Significant works and honors
- Buildings: The Hempel Central School of Speech and Drama
- Awards: 2009, 2011 RIBA Awards

= Jestico + Whiles =

British architectural firm

Jestico + Whiles is an architectural firm and interior design practice based in London, UK. It has completed a number of high-profile cultural, diplomatic, hotel and retail projects in Europe.

==The firm==
Jestico + Whiles was founded by Tom Jestico and John Whiles in 1977. The practice is a trust, jointly owned by its staff.
It is known particularly for its work on London boutique hotels such as The Hempel and One Aldwych.
However, the firm has a diverse workload, and is also experienced in many other sectors including universities, schools and social housing.
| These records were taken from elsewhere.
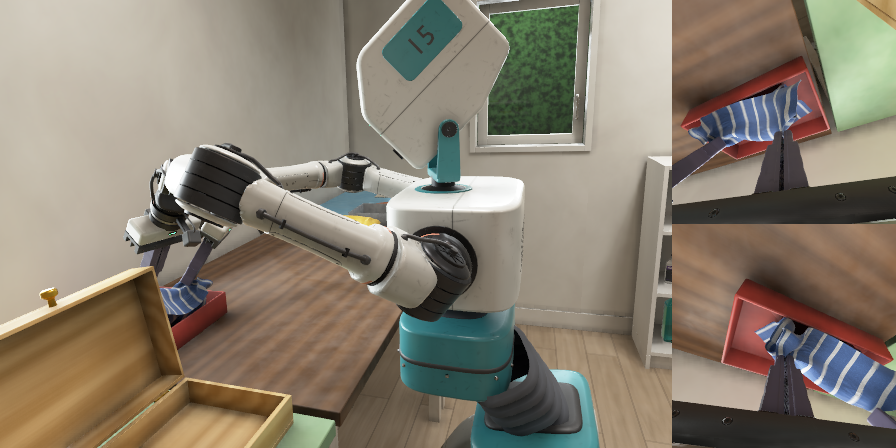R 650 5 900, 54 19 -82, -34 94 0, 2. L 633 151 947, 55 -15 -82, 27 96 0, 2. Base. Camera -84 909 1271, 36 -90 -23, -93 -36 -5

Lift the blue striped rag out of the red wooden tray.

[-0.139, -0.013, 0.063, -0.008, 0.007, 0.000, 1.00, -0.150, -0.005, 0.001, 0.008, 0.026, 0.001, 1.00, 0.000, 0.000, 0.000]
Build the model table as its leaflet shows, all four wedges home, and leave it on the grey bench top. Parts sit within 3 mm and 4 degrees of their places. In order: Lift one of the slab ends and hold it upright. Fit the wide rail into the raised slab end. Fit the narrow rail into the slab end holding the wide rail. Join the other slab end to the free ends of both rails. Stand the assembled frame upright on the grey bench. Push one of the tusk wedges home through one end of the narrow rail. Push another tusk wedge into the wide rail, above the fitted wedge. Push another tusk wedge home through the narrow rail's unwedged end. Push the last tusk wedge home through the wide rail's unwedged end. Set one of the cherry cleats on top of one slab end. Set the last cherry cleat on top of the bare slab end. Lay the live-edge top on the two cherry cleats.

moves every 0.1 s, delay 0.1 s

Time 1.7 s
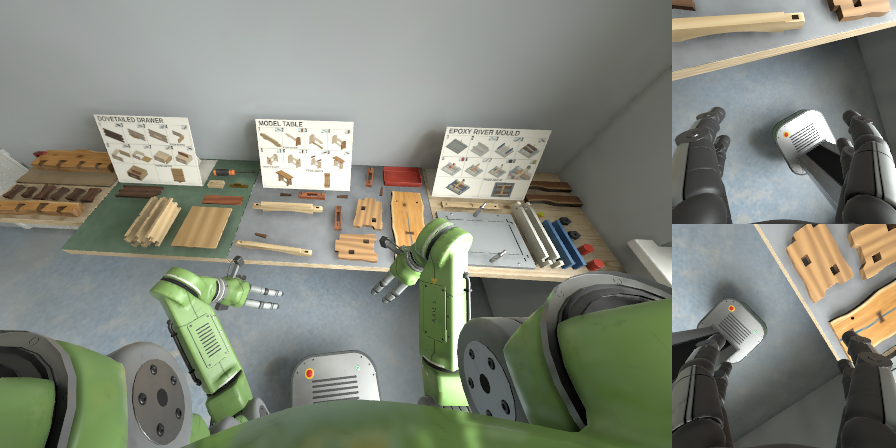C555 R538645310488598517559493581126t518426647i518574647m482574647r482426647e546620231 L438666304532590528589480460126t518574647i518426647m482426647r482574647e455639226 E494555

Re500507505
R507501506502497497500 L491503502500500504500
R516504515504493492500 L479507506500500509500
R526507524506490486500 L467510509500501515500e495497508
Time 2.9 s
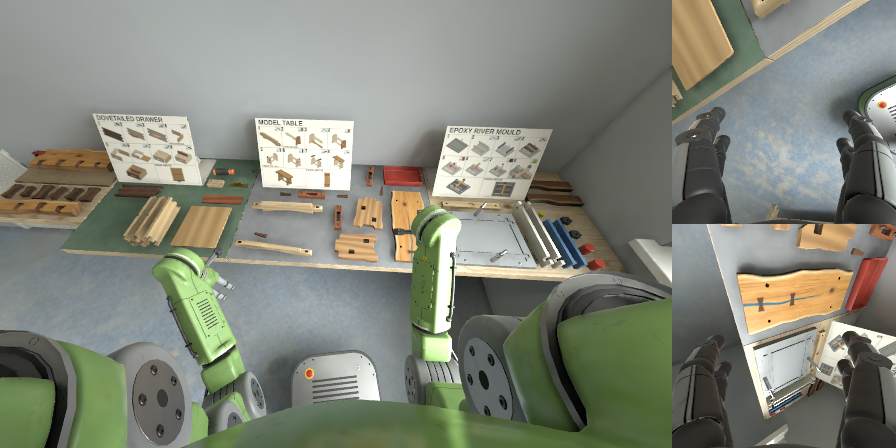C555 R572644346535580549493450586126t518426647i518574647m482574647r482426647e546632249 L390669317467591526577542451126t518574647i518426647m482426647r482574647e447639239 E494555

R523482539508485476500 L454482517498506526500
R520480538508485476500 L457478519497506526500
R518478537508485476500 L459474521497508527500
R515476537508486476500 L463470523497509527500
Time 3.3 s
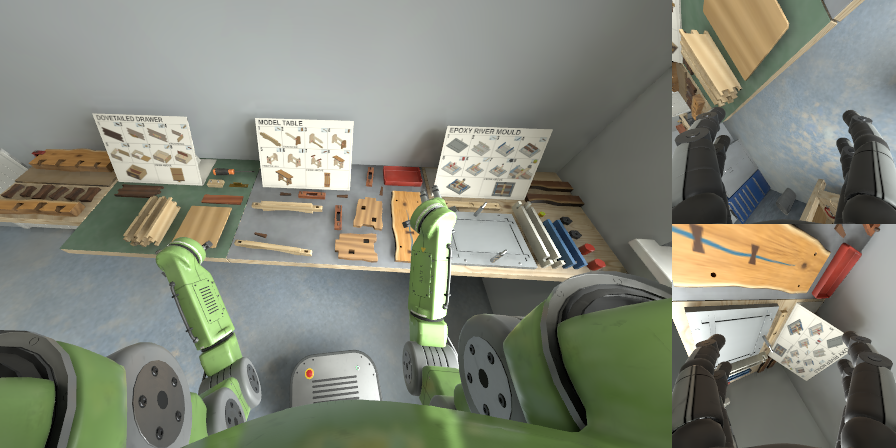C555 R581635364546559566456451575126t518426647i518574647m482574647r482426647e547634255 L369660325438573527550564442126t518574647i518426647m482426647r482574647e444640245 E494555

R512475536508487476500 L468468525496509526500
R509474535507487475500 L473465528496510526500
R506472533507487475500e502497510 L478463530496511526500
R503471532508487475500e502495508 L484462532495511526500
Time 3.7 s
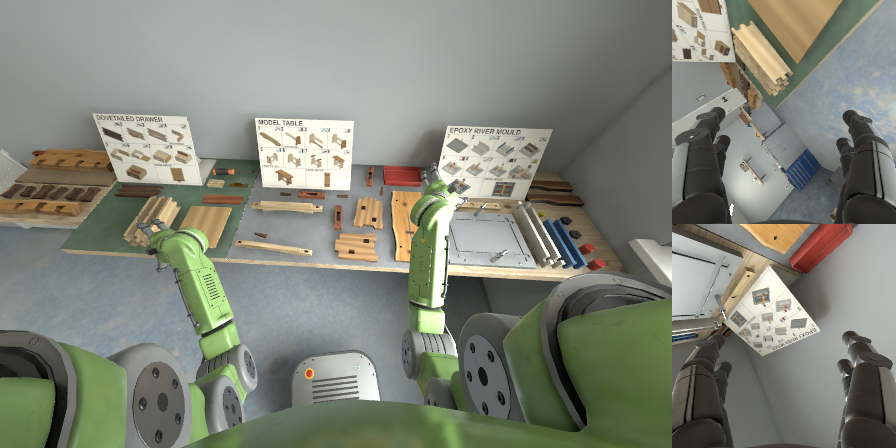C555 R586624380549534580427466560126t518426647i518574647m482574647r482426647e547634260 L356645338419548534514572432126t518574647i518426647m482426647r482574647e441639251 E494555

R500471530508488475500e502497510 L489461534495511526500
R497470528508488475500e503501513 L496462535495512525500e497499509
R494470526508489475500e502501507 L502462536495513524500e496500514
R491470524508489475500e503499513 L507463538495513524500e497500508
The head office of Jestico + Whiles is at Sutton Yard, Goswell Road in Clerkenwell, London EC1V. It also has an office in Prague, Czech Republic. It has completed major projects across Europe, the Middle East and India.
Its expertise includes urban regeneration, conservation of historic buildings and low-energy building techniques.

==Notable projects==
Major projects, by year of completion and ordered by type, are:

- Cultural and diplomatic
- 1993: The British Council, Madrid
- 2002: Diana, Princess of Wales Memorial Playground, London
- British Embassy, Latvia
- The British Council, Prague
- Embassy of the People's Republic of China, London
- 2009: Pitzhanger Manor, London

- Education
- 2008: Mountbatten Building, ECS, University of Southampton, UK
- Central School of Speech and Drama, London
- Haberdashers' Knights Academy, London
- Davidson Building, Haberdashers' Hatcham College, London
- Stoke Newington School, London
- New Line Learning Kent, London
- National Graphene Institute, University of Manchester, Manchester

- Hotels and restaurants
- The Hempel, London, UK
- 1999: One Aldwych, London
- 2001: Hakkasan, London
- 2007: Malmaison, Oxford Castle, UK – RICS Project of the Year
- 2009: Adriana Marina Hotel and Spa, Hvar, Croatia
- 2009: Andel's Hotel Prague, Czech Republic
- 2009: Andel's Hotel Berlin, Germany
- Andel's Hotel Kraków, Poland
- 2009: Andel's Hotel Łódź, Poland
- 2011: W Hotel, Leicester Square, London
- 2011: Aloft Hotel, ExCeL London

- Residential
- 2000: House for the Future, St Fagans National History Museum, Cardiff
- 2005: Abbots Wharf, Bartlett Park, Tower Hamlets
- 2006: Tanner Street, Barking, London

- Retail
- 2007: Old Spitalfields Market, London
- 2007: Fortnum & Mason, London

== Awards ==
- 2006: Housing Design Award for Abbotts Wharf
- 2009: RIBA Award for the Mountbatten Building, ECS, University of Southampton
- 2010: Contract Magazine, New York, Interior Design Award for Andel's Hotel Lodz
- 2011: highest-placed architects in the Sunday Times Green List
- 2011: RIBA Award for Stoke Newington School and Sixth Form
- 2024: Carbuncle Cup - Shortlisted for W Hotel, Edinburgh.